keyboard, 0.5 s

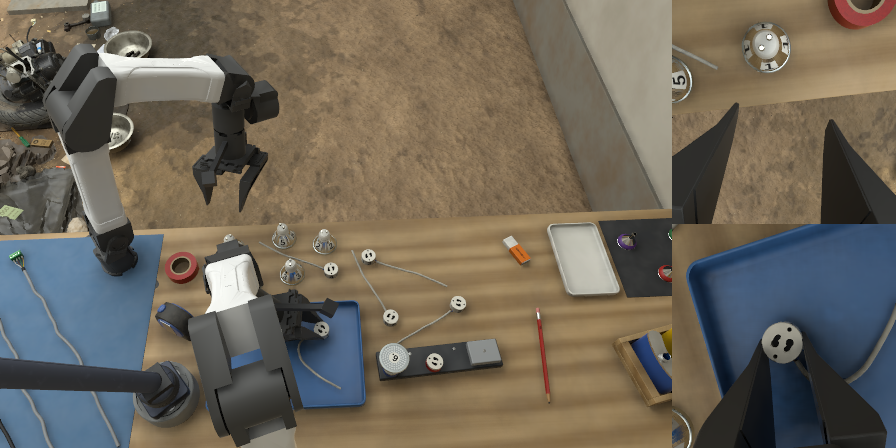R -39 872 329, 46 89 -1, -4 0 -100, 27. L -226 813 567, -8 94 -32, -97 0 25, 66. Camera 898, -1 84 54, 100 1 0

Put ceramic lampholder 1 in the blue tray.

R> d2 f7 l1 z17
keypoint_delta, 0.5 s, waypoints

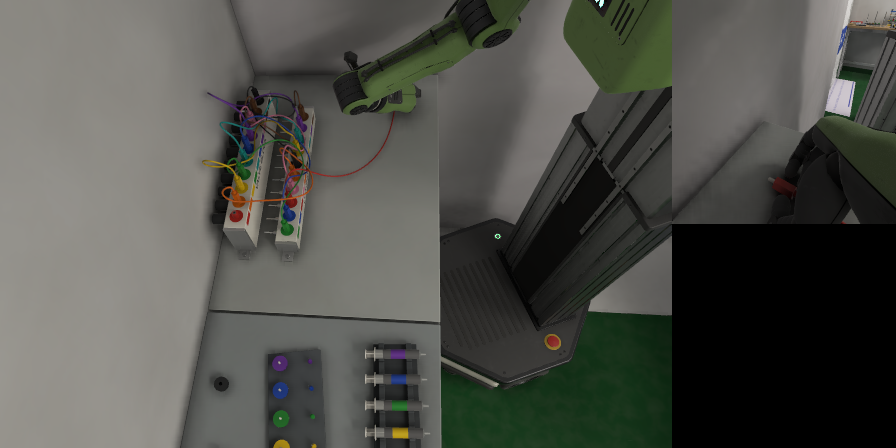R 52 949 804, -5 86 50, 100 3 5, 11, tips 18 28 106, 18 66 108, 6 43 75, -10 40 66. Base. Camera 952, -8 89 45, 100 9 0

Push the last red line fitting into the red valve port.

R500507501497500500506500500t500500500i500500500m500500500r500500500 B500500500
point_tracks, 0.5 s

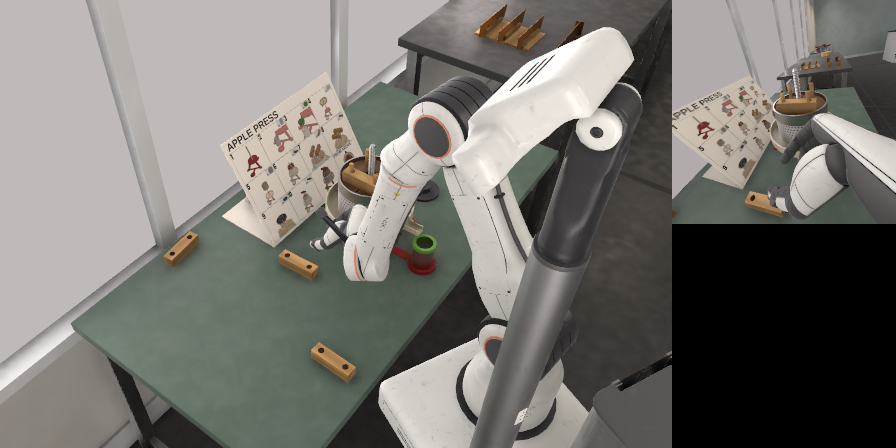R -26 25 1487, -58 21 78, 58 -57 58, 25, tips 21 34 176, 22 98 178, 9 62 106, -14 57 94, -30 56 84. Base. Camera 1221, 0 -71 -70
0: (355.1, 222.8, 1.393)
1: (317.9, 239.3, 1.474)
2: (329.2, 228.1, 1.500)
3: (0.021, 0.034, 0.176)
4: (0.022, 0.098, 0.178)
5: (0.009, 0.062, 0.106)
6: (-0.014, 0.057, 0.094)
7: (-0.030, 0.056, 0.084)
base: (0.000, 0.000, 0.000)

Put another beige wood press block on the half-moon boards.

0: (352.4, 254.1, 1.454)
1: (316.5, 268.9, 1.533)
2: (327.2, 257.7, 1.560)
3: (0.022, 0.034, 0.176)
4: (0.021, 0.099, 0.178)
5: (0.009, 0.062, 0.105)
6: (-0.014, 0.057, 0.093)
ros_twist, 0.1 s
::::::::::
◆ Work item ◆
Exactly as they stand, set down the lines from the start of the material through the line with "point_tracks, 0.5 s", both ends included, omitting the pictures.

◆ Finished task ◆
keyboard, 0.5 s

R -39 872 329, 46 89 -1, -4 0 -100, 27. L -226 813 567, -8 94 -32, -97 0 25, 66. Camera 898, -1 84 54, 100 1 0

Put ceramic lampholder 1 in the blue tray.

R> d2 f7 l1 z17
keypoint_delta, 0.5 s, waypoints

R 52 949 804, -5 86 50, 100 3 5, 11, tips 18 28 106, 18 66 108, 6 43 75, -10 40 66. Base. Camera 952, -8 89 45, 100 9 0

Push the last red line fitting into the red valve port.

R500507501497500500506500500t500500500i500500500m500500500r500500500 B500500500
point_tracks, 0.5 s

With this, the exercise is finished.